Manufacturing Optimization using Digital Twin

Competitive demand is growing rapidly for new products, faster development and delivery cycle. High competition among customers to launch new products on the market results in higher lead times (The time from product idea to delivery is called lead time). Agility in process design has also increased in the current trends.

Manufacturers lack the time and resources to experiment and find optimal facility layouts. Manufacturing processes are often restricted to using older, established methods with a limited ability to improve them. The Digital Twin Experience allows such experimentation to take place digitally and determine the best configuration before spending precious time and resources.

Challenges Faced By Manufacturers

  • How to include design changes efficiently?
  • How to validate products manufacturability?
  • How to share relevant manufacturing information to downstream stakeholders?
  • How to handle an increasing number of product models and variants?

The Digital Twin Experience enables a closed loop connection between the digital and real world, allowing simulated plans to be immediately and confidently executed. At the same time, real-time updates are captured from manufacturing to inform the Digital Twin Experience, allowing it to continuously refine and optimize processes for a long- term strategy.

Manufacturers struggle with suppressed margins due to competitive pressures while working with short production runs, making downtime costly when configuring an assembly line. The Digital Twin Experience helps manufacturers be more flexible by simulating changeovers ahead of time and identifying the quickest and most cost-effective way to do so, minimizing downtime.

That journey isn’t simply about software; it’s about a new way of thinking about process improvement in manufacturing. Large corporations have used expensive research teams to think about process improvements, expansion and new technologies.

Smaller manufacturers, without the luxury of dedicated R&D lines, were usually restricted to the former, and were often forced to make hard decisions about the time and money needed to generate an improvement.
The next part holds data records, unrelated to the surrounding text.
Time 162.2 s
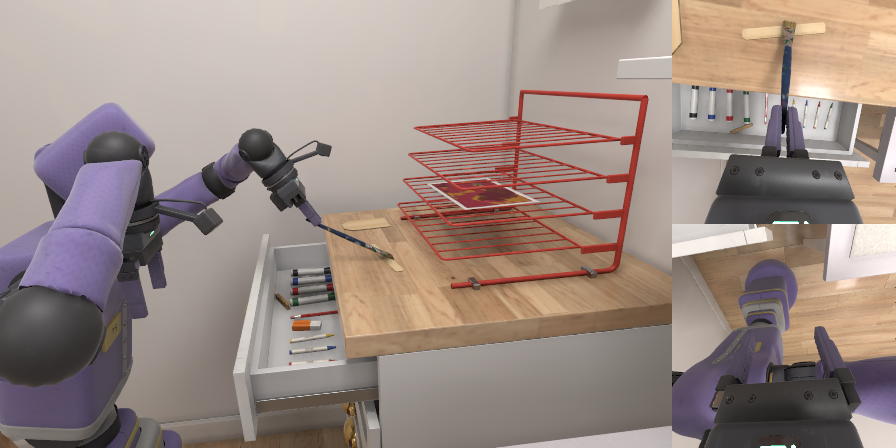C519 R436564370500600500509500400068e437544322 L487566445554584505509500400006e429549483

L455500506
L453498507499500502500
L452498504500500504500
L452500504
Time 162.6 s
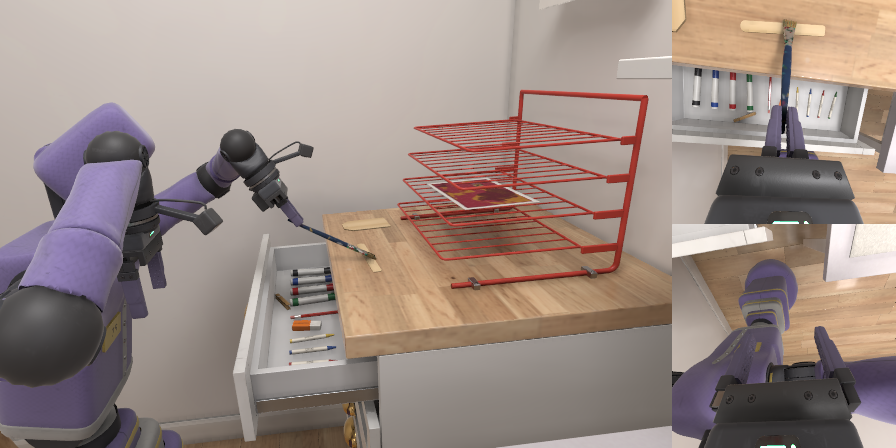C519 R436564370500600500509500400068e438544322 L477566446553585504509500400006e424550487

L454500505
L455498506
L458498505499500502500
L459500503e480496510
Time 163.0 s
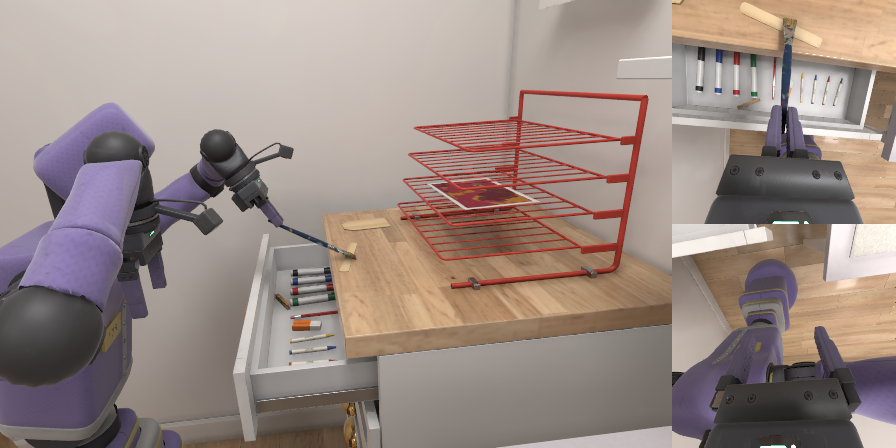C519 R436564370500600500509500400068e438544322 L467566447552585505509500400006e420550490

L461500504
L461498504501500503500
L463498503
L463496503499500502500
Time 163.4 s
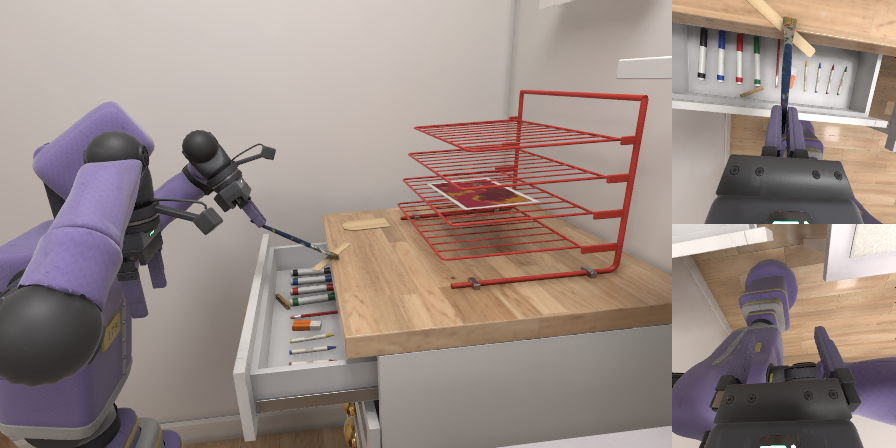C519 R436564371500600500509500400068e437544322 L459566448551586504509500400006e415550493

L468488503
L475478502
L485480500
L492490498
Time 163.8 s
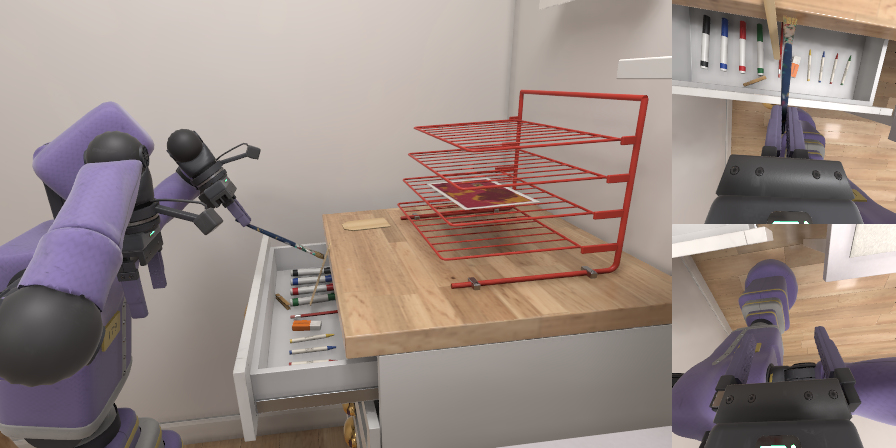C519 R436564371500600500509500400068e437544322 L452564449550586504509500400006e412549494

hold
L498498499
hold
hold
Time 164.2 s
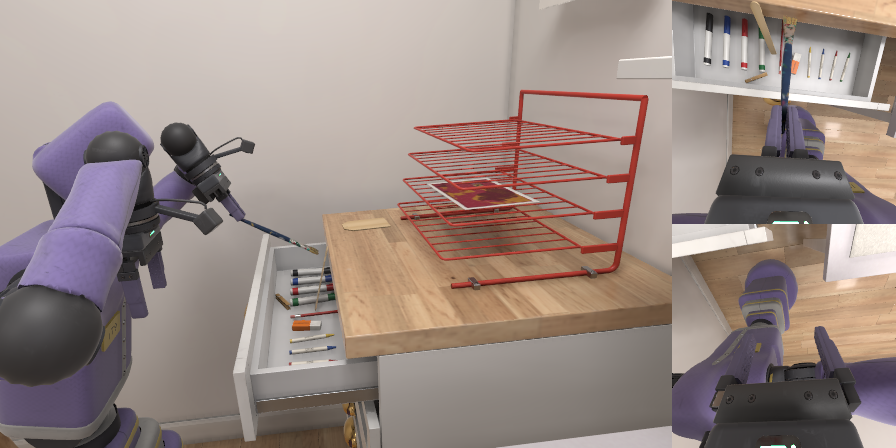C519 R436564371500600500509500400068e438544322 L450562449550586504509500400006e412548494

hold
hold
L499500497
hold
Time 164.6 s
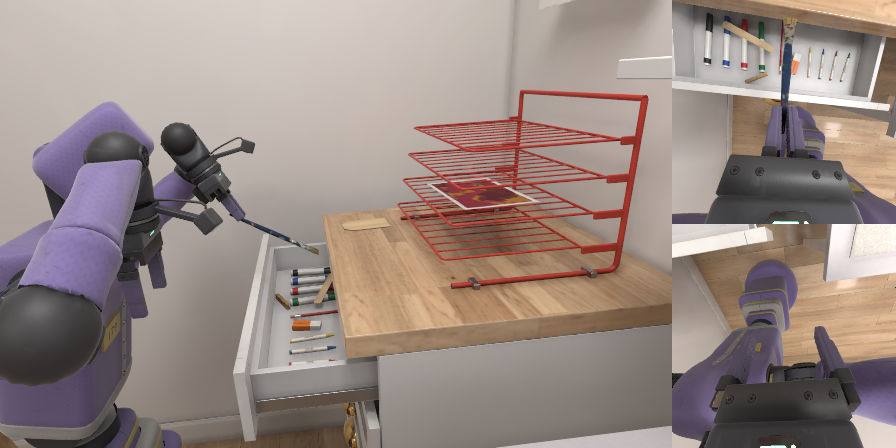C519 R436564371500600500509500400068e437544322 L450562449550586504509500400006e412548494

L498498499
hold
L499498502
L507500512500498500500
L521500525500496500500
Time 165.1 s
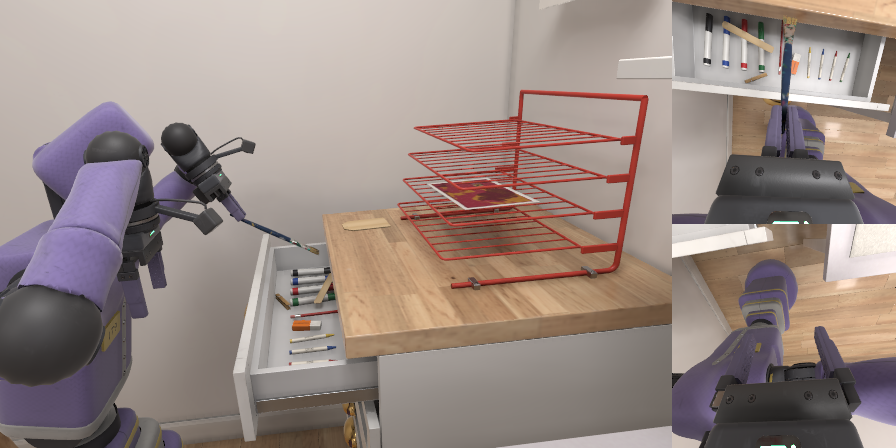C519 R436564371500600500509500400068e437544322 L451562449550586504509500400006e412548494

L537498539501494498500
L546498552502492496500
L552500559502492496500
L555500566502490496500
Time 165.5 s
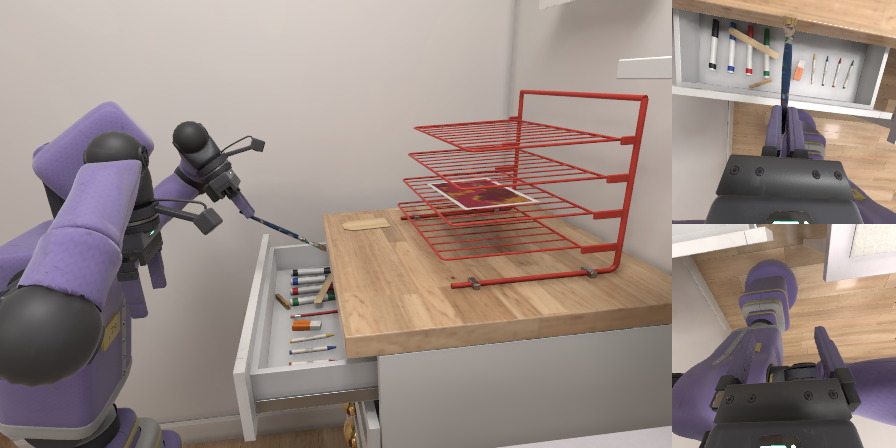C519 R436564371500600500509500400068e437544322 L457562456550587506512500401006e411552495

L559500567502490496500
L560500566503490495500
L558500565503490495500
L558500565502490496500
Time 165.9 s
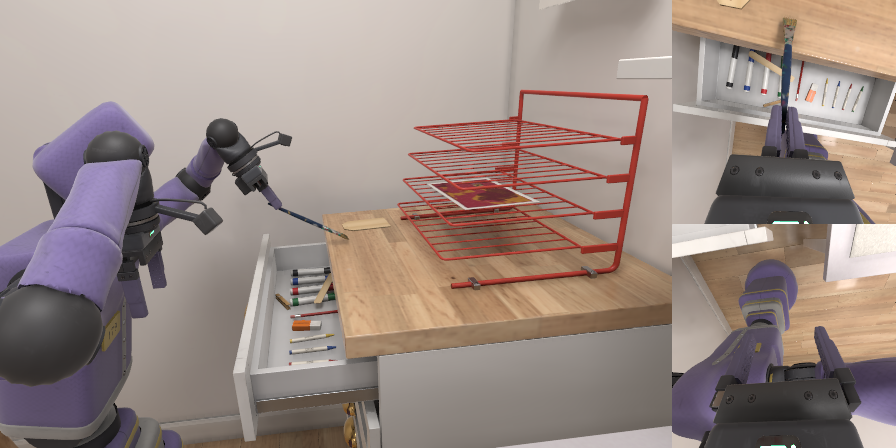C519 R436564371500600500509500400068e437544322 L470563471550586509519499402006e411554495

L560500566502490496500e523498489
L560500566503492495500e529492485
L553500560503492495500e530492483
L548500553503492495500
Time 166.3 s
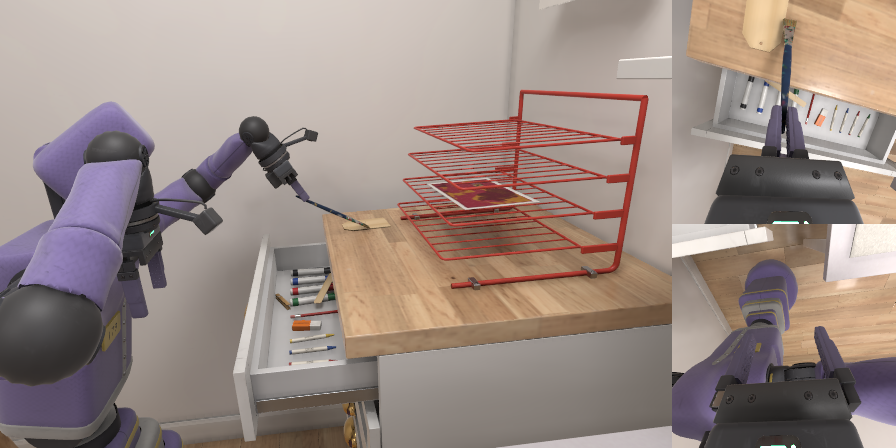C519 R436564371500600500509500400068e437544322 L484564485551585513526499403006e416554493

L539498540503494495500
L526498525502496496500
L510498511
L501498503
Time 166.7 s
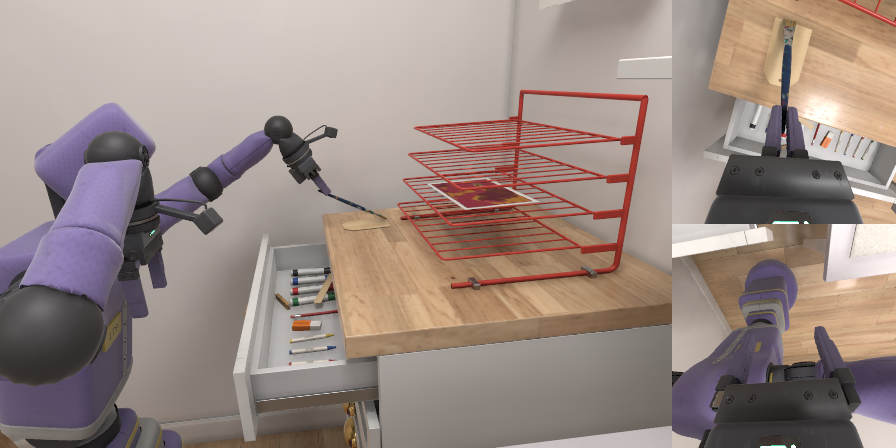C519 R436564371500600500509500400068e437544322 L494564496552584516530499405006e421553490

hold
Digital Twin allows small and medium-sized manufacturers to run “What If” experiments in the digital factory, trying different techniques and technologies to see what works and what doesn’t. Production managers and engineers can develop a high degree of confidence in a new configuration before the expensive (and historically risky) step of interrupting production to make a change.

What can be digitized

A Digital Twin can simulate the changeover process and identify wasted time and motion and, importantly, can graphically show in what order a series of changeovers should be planned. This can have a knock-on effect where faster, more efficient changeovers allow lower part or assembly inventory levels and permit rush jobs to be integrated into a production run with minimal disruption or overtime. This permits longer range production planning despite the occasional need to interrupt lines for small orders.